Friday, June 18, 2010

Thoughts and wishes

I feel so sad for people who have no connection, no feelings, for nature.

In the past few weeks, I've been watching a robin couple, feeding and hanging out in our Wildscape. A few evenings ago, I thought I'd spotted their nest high in one of our live oaks. But no, no such luck. Then, the next evening, I saw what had to be a juvenile robin (cinammonish, speckled breast), perched on James' wooden fence in the Meadow. It sat there for a long time. I finally walked slowly toward it, and then it safely flew away.

A bit ago, I was in the garage, pulling cloth napkins from the dryer, when I heard a familiar bird call. I stepped outside to see, and, sure enough, I spotted the juvenile robin along with the parents. "Good job on the baby!" I told them. The juvenile flew away, but the older robins stayed and kept foraging on the ground. I even sat down and folded the napkins while I watched them. They didn't mind me one bit! I felt awed, humbled, by the beauty of nature.

Yesterday, I made a trip to San Antonio. I am NOT a shopper (I'd rather not), but I did have some errands to run. So at a Stone Oak center, I parked my car and walked from one end of the strip to the other (and back again). Decided the exercise would be good for me. Toward the end, as I strolled along, I happened upon a rather large walkingstick! It lay on the cement sidewalk, not far from an empty storefront. "Poor thing," I said. I stood there a moment, debating. Then I scooped the insect up––it was the length of my hand!––and carried it across the parking lot to a small greenbelt.
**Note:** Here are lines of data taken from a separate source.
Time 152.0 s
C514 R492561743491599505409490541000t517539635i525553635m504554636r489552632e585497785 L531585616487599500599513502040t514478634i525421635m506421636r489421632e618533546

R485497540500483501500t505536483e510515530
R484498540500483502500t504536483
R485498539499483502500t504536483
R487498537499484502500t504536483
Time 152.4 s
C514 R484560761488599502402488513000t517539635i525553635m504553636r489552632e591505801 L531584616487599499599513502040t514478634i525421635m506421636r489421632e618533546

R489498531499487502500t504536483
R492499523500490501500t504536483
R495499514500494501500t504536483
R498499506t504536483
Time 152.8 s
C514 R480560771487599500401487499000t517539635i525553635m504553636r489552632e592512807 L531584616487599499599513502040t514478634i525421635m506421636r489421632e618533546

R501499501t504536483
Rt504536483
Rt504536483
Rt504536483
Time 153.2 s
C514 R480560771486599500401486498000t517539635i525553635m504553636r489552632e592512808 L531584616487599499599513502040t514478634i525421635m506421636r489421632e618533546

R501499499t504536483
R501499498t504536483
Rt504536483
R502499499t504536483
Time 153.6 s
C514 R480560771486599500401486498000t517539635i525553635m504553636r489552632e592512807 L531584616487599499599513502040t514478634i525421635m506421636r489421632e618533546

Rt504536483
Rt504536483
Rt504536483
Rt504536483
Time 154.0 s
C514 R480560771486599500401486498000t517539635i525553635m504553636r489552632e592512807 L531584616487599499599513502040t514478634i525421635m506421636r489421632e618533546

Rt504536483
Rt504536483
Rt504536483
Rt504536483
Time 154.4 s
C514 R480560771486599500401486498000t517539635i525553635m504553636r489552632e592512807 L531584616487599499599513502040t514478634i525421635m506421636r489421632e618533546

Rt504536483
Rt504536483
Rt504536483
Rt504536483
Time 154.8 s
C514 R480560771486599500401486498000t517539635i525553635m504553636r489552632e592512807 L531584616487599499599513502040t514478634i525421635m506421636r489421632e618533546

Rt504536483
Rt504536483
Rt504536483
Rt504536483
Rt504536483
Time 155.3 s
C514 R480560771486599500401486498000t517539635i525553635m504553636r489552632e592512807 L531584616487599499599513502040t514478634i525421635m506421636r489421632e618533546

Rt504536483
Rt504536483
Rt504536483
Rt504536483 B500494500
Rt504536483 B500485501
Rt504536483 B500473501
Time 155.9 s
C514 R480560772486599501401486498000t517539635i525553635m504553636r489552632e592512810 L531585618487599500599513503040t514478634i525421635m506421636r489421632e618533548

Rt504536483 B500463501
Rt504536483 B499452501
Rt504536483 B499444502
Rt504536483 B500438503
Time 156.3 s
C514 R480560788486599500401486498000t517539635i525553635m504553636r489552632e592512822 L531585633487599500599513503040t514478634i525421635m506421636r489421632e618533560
I leaned down and released it on a branch. Thank goodness that "wild" area was there! And I realized, too, that it was a good thing I came along because surely the walkingstick would have died. Or someone, thinking it was "poisonous" (not!) or hideous, would have killed it for sure.

The thought made me sad. A beautiful insect, lost on a sea of cement, with no hope of a rescue, because so few people these days have no connection or feelings for nature. I wish that wasn't true.

P.S. I also carried a small beetle across the parking lot to a bed of gold lantanas.

5 comments:

Steph@RamblingWren said...

I feel exactly the same way. I love and appreciate nature. It is such a gift that we are given to watch a flower bloom or a butterfly dancing around in the garden. I often wonder if people ever stop and take the time to appreciate this precious gift.

PS I found a turtle in a local shopping center. He had been misplaced from his environment from some road construction and was hiding under my car. I thought how sad, the poor guy needs to find his way home. I found some children that were thrilled to place him back by the creek where he belonged.

Sheryl Smith-Rodgers said...

Ah, how kind YOU are!! Thank you for saving that turtle! Do you know what species it was? Perhaps a red-eared slider? I just finished writing about the Texas tortoise for TPW magazine.

Steph@RamblingWren said...

Thank you for your response. I'm not sure what kind of turtle he was. I found him by the 281/Basse Rd. area at the Quarry shopping center. There is a little creek over there next to the train track.

After reading your post, "Death visits the nursery" about your caterpillar fatalities, I remembered that I had something similar happen to my FBA's (Future butterflies of America) aka Gulf Fritillaries cats. The culprit was a predatory stink bug. I had never heard of them before until I recognized the guilty suspect on "Great Stems" blog. Maybe this is the cause of your FBA's demise.

Sheryl Smith-Rodgers said...

Thanks for the heads up on the stink bug. I'll check it out! I also want to post some responses I got from the Garden Web butterfly forum when I posted the problem there as well. Thank you for sharing!

Kay Baughman said...

Nice post! I love watching nesting birds. Sometimes I'm sure a nest is right outside, but I don't see it until winter when the leaves are gone. But a just-fledged youngun is a good clue! We had a baby Green Jay come to the feeder with its parents today. You described the young robin so well I could "see" it!